Create a free account, or log in

Property experts say 2011 outlook soft as prices stabilise

The property market is set for a soft beginning to the year after new figures from RP Data revealed late last week property prices dropped by 0.2% in November after the RBA decided to raise interest rates. Head of SQM Research Louis Christopher also says the figures indicate the first half of 2011 will see […]
Patrick Stafford
Patrick Stafford

The property market is set for a soft beginning to the year after new figures from RP Data revealed late last week property prices dropped by 0.2% in November after the RBA decided to raise interest rates.

Head of SQM Research Louis Christopher also says the figures indicate the first half of 2011 will see the property market enter a “downturn” that, if left unabated, could see the RBA even reduce interest rates.

“I think we’re going into a downturn here nationwide, and that may spread to Sydney as well. And this could move to a point where the RBA could consider cutting interest rates if it continues,” he says.

Christopher has previously said the amount of properties currently on the market is driving down prices, and he argues this will continue into 2011 even though sellers won’t get the prices they are looking for.

“No matter what, we’re going to see prices falling,” he says.

Real Estate Institute of Australia president David Airey also says while the RP Data figures are questionable, they indicate the market will record a softer start as sellers rethink their prices after listings have been kept on the market for several weeks.

“I don’t think the figures are necessarily accurate because they are taken on a monthly basis… I think the quarterly figures are more accurate. But in general terms, I do believe we are going to see a softer market as sellers rethink their prices heading into the New Year.”

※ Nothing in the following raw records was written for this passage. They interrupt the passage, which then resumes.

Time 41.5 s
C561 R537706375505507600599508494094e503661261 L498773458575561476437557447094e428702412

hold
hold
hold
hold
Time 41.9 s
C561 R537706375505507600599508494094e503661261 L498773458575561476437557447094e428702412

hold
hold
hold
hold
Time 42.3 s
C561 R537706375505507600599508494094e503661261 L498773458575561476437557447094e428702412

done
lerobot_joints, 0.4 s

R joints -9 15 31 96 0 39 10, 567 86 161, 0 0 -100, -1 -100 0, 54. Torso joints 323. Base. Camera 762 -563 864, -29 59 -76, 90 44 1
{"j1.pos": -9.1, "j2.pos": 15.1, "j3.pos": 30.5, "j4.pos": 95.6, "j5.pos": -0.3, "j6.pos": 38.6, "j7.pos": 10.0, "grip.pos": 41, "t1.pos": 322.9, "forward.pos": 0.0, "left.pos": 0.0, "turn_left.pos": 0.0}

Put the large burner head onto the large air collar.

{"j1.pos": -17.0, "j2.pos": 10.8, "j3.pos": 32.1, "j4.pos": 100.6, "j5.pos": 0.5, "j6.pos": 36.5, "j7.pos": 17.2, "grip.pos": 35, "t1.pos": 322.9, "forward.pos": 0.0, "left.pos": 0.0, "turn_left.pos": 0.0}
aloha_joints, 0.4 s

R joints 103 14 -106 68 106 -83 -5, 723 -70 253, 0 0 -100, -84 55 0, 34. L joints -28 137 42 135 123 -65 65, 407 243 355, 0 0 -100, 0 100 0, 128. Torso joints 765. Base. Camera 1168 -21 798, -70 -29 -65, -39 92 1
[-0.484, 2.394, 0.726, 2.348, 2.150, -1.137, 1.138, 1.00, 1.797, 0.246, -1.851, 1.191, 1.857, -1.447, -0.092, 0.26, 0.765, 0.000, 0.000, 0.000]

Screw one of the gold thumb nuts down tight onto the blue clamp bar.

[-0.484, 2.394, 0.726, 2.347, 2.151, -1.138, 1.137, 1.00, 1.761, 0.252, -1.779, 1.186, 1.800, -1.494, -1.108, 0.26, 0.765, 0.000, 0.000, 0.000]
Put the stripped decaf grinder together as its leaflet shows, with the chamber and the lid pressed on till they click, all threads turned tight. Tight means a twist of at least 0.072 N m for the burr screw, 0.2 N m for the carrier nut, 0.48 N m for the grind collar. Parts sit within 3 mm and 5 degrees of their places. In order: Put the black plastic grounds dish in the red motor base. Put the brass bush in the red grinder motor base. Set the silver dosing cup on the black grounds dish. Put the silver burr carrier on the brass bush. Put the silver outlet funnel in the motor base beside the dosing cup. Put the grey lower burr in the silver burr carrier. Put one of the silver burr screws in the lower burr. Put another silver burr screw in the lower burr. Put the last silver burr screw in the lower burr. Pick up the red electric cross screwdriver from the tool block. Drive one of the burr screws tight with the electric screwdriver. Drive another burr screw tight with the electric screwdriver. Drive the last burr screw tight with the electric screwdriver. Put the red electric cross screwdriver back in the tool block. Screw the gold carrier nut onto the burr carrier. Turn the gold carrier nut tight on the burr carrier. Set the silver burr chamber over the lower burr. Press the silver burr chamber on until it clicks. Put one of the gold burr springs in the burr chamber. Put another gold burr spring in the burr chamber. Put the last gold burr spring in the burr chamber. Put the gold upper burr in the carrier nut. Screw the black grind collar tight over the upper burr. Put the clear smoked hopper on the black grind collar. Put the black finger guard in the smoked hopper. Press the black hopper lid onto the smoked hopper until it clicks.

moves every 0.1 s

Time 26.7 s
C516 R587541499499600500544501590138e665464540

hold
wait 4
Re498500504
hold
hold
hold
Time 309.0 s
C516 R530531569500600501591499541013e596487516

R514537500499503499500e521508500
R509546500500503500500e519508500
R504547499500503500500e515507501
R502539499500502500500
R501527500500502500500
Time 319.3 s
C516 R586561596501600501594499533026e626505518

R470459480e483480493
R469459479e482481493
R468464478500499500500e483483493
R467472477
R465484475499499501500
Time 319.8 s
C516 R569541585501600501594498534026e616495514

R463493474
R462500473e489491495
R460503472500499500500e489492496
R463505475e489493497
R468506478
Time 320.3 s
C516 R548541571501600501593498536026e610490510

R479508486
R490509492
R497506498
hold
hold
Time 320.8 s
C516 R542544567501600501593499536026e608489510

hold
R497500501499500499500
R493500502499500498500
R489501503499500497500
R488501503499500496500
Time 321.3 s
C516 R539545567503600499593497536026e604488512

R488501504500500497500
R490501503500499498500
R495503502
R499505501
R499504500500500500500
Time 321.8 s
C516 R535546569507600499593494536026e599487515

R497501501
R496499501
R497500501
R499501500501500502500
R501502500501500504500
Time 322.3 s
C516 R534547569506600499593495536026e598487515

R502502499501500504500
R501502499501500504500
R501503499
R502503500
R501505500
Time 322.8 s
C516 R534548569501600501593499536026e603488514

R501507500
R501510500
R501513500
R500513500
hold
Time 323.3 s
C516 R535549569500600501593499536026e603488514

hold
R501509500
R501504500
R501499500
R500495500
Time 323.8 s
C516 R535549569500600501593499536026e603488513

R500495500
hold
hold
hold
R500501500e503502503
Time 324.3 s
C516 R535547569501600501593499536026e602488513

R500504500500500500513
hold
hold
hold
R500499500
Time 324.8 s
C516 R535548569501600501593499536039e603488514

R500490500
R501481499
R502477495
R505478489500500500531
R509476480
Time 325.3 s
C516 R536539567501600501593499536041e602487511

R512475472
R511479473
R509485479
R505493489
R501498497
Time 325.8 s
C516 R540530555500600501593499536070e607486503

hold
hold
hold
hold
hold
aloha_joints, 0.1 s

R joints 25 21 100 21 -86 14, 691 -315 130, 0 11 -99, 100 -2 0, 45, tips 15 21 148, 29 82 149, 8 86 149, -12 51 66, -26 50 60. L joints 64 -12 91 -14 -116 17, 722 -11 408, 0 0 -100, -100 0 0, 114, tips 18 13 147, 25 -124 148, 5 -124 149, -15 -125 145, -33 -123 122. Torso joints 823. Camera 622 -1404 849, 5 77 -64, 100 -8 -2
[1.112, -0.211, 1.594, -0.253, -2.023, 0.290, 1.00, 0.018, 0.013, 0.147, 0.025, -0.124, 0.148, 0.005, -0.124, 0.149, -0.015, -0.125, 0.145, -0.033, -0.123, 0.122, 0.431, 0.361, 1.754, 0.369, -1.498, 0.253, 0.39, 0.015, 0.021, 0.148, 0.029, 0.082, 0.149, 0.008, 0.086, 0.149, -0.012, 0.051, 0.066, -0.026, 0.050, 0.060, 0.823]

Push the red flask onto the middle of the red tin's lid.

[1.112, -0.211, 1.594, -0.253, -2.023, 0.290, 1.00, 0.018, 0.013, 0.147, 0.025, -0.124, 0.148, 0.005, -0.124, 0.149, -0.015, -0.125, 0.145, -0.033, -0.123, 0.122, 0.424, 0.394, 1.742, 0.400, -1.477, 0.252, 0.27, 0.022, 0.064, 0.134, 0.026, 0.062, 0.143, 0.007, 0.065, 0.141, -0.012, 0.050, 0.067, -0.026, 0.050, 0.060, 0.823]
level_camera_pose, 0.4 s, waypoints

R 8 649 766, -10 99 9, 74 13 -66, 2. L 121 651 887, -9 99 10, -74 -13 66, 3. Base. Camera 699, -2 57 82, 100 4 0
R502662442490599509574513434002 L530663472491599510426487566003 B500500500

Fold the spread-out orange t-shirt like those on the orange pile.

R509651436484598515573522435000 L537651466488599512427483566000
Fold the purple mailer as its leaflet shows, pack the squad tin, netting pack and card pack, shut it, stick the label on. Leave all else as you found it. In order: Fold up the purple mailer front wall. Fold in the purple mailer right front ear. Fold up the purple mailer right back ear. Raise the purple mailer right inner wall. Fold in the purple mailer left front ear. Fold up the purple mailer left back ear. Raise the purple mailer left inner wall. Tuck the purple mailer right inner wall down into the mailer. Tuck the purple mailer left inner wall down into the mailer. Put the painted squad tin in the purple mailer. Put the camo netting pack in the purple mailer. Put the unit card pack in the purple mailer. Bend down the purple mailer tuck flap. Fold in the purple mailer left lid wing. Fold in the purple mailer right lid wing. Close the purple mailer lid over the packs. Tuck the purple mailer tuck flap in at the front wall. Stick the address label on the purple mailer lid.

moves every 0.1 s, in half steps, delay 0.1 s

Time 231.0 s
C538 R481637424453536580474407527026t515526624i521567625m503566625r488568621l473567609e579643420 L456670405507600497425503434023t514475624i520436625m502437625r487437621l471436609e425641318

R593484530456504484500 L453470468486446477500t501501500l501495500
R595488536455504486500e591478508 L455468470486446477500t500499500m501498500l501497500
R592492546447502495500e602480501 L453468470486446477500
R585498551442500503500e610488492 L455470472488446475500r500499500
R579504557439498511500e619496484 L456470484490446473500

Late last week the RP Data-Rismark figures showed prices fell by a seasonally adjusted 0.2% in November as consumers struggled under higher variable mortgage rates. Prices were up by only 5.2% for the year, according to the figures.

Housing prices fell across all price ranges, although the largest decreases were recorded in the bottom 80% of capital city suburbs. Prices fell in all capital cities except in Melbourne where prices grew by 0.5%, in Darwin by 0.5% and in Canberra by 0.8%.

In year-on-year terms, prices grew in all capital cities except Brisbane, where prices fell by 0.7% due to what many analysts believe is an overabundance of stock, and in Perth by 2.3%.

The median price of property in Perth is now $525,000, Melbourne is now at $485,00 and Brisbane is now at $432,900. Prices in Adelaide are $382,000, in Perth the median price is $460,000 and in Hobart a figure of $320,000 was recorded.

In Darwin and Canberra, prices are at $465,000 and $512,500 respectively. In a statement, RP Data and Rismark commented that the softening of prices across all capitals was clearly evident.

“In the capital cities, Australian home values are now lower than the levels they reached in March 2010. That is, there has been no capital growth since the end of the first quarter. Similarly, in the rest of state markets, which account for around 40% of all homes by number, dwelling values are now below their January 2010 peak.”

But other experts claim that prices may stabilise, but they will not fall.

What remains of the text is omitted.